Thomas’ paper was submitted to the editor of the Australian Medical Journal and published in part in the October 1847 issue of the journal. 1 The original manuscript was ‘rediscovered’ in 1931 and a full transcript was published in The Melbourne Hospital Clinical Reports in December 1933. 2 The extant manuscript has, nevertheless, remained unknown to nearly all anaesthetists and anaesthesia historians throughout the 20th century and the first two decades of the 21st century.
This article is an account of Thomas’ patient, James Egan, and the first operation under ether in Melbourne. Thomas’ paper on etherisation is discussed separately. 3 The author will be publishing a new transcript of Thomas’ manuscript in a monograph, Paper Trails: History and Transcript of the First Australian Paper on Ether Anaesthesia. Text quoted from Thomas’ manuscript is cited with reference to the page number of the manuscript (e.g. transcript p. x).
Dr David John Thomas
David John Thomas (Figure 1) was born in Glanyrwyth (Glanrwyth), a hamlet near the town of Llandeilo, Carmarthenshire, Wales, on 12 September 1813. (This information was recorded on a typewritten transcript of the entries in the Thomas family bible.
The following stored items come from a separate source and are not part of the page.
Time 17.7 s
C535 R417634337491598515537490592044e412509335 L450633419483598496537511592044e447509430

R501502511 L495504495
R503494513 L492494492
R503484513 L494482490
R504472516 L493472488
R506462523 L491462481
The transcript was found in a collection of notes made by David M. O’Sullivan for his biography of Thomas; the notes are now held in the AMA Archive, Medical History Museum, The University of Melbourne.) Historians and biographers have reported his place of birth as Llwynyberllan4–6 or ‘near Llangadock’ (Llangadog) 7 or that his father was from Llwynyberllan.8–10 He was baptised on 5 October 1813, in Llandilo Fawr. By 1819, the family had moved to Llwynyberllan where Thomas’ five youngest siblings were born between 1819 and 1825.

David John Thomas (1813–1871). Image courtesy of The Royal Melbourne Hospital, Melbourne, Vic.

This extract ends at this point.